Карен Монинг - За горным туманом
Эсмеральда побледнела.
— Идем, — скомандовал он. И она знала, что он не имел в виду то, что было раньше. Уже нет.
Глава 20
— Что ты имеешь в виду, говоря, что он не хочет меня видеть? Я хочу увидеть его, так что пусти меня внутрь, — спорила Эдриен. — Если, конечно, он отдал тебе приказ, что он в особенности не хочет, чтобы я входила в его комнату, — спокойно добавила она. Хок никогда не сделал бы этого.
Гримм не сдвинулся с места.
— Он не мог! Ты не можешь быть серьезным! О-он… — она затихла в неопределенности. Хок не отказал бы.

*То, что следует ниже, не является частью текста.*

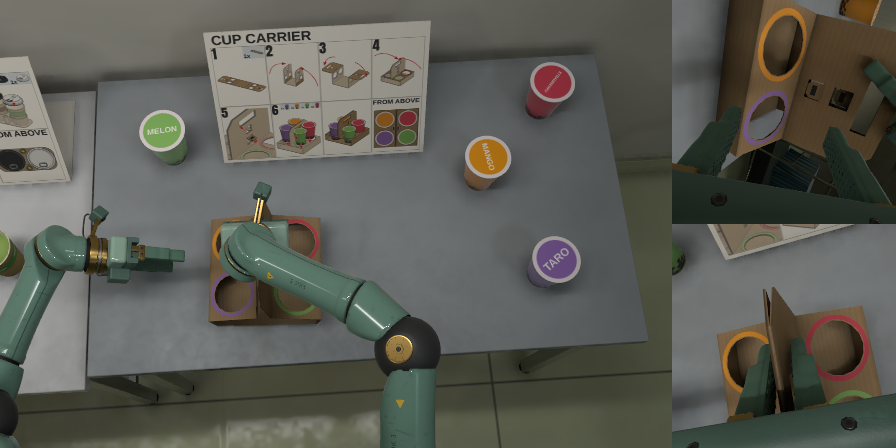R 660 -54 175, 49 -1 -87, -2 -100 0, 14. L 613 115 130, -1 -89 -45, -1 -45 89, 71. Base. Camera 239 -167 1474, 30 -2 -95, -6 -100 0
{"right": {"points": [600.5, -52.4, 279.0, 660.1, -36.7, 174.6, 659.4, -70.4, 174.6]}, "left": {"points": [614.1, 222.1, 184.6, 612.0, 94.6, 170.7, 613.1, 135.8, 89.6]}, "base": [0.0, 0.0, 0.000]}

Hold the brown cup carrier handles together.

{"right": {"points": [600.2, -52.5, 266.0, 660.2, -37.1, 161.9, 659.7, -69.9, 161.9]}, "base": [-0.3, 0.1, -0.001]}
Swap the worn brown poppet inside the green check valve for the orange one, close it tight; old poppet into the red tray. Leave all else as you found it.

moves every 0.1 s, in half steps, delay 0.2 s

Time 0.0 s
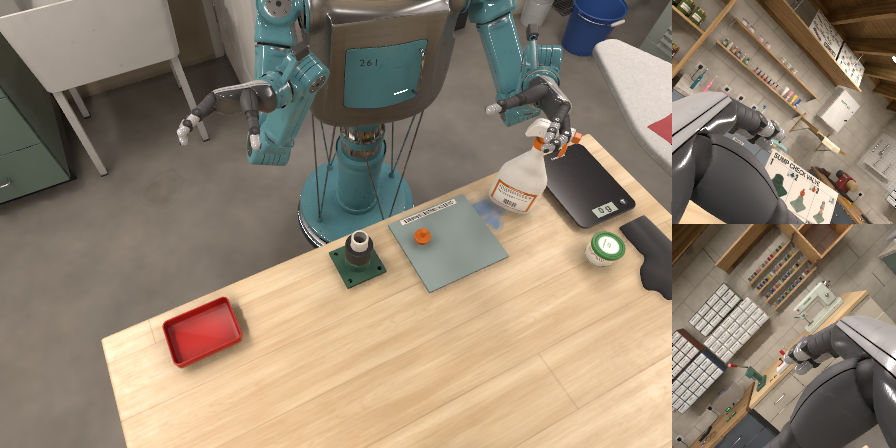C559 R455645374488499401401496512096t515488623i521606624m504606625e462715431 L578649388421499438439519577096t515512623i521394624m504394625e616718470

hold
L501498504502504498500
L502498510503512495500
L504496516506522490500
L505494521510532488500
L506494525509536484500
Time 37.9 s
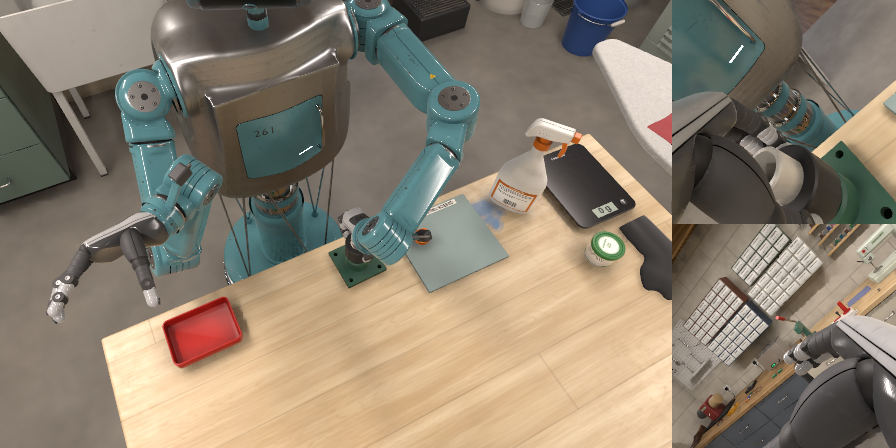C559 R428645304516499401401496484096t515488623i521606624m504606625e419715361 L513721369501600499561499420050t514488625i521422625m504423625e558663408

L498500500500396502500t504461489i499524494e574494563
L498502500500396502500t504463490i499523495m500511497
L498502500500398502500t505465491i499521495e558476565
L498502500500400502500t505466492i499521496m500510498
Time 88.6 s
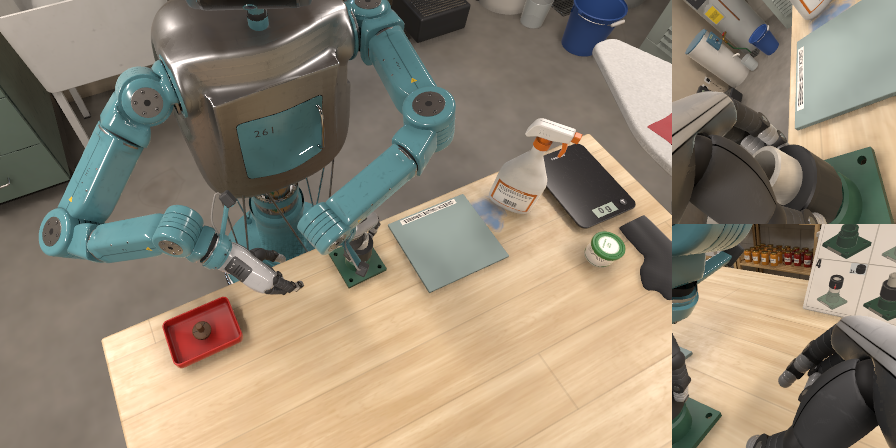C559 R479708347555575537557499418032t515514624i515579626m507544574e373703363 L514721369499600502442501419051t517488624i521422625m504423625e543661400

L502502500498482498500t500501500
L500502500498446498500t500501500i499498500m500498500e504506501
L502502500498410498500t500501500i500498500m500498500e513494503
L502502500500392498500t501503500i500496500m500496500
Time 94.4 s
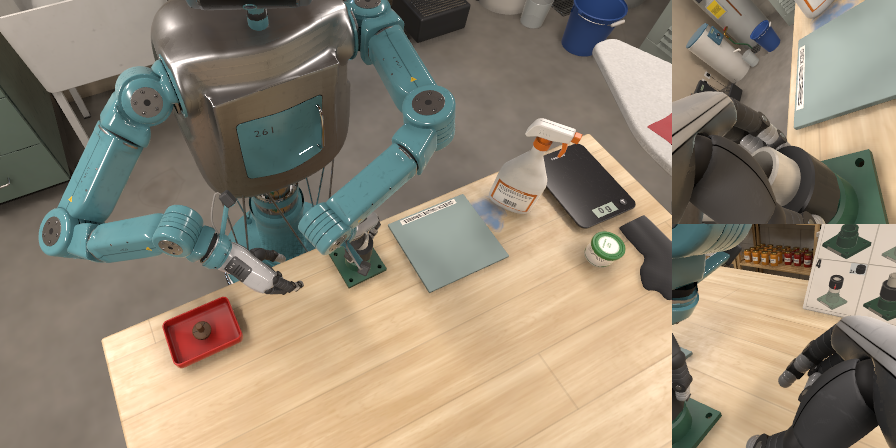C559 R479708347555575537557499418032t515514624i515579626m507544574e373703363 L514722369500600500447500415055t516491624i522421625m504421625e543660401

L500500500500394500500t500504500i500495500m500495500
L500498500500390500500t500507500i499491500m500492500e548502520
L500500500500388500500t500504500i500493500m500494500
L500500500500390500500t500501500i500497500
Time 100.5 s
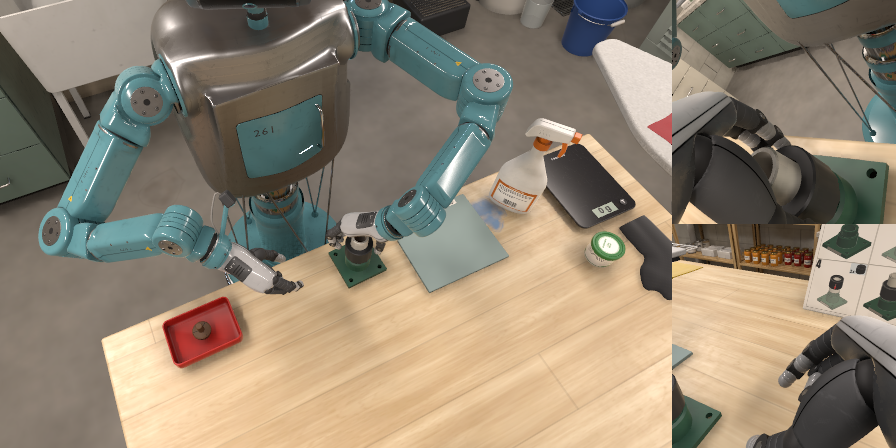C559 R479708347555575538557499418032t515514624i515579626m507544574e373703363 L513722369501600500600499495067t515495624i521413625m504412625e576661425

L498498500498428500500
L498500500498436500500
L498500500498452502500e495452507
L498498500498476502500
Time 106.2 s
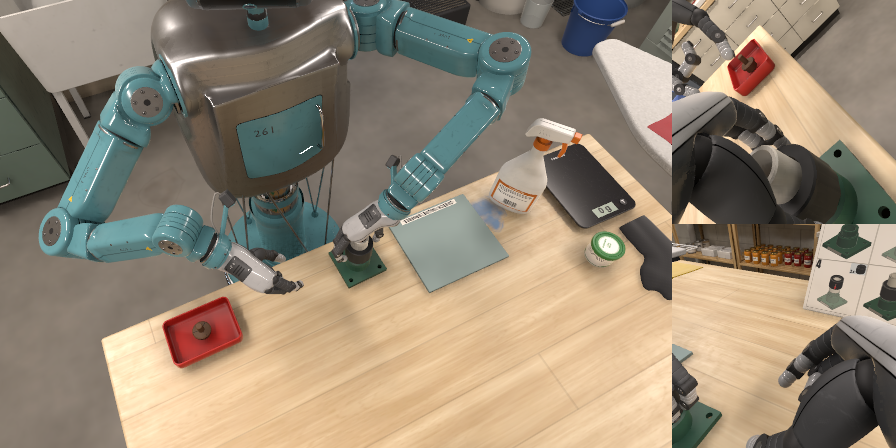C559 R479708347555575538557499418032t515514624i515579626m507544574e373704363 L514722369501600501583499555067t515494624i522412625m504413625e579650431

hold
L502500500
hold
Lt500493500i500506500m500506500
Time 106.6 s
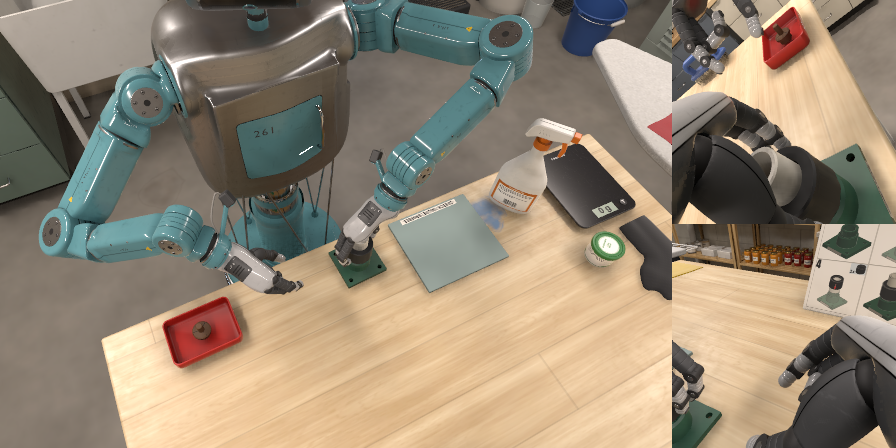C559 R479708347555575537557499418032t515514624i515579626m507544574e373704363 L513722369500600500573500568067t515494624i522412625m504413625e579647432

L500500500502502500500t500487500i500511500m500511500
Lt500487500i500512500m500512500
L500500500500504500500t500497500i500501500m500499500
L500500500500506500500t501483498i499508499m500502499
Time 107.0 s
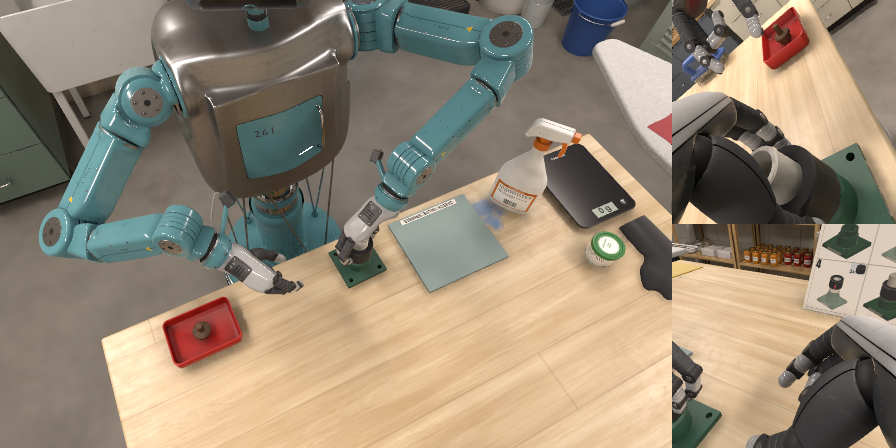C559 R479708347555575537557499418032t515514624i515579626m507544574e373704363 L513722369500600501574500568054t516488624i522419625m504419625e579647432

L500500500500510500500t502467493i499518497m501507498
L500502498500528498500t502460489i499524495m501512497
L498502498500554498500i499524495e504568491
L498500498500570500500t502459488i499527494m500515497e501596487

Ну, он пока не отказывал, но…
Упрямый Гримм, с мрачным взглядом, заслонял собой дверь.
Эдриен пристально посмотрела на него.
— Ты говоришь мне, что мне запрещено входить в комнату моего мужа?
— У меня есть приказ, миледи.
— Я его жена!
— Хорошо, может быть, если бы, черт возьми, вы прежде вели себя как его жена, он не лежал бы здесь! — Глаза Гримма сверкали от злости на его чеканном лице.
— О! — Эдриен отступила, пораженная его яростью.
— Я причинил своему другу серьезный вред. Я загадал ужасное желание, которое я от всего сердца забрал бы назад, если бы только мог. Но я не могу.
— Так это ты загадал это желание! — воскликнула Эдриен.
Не дрогнув, Гримм продолжил.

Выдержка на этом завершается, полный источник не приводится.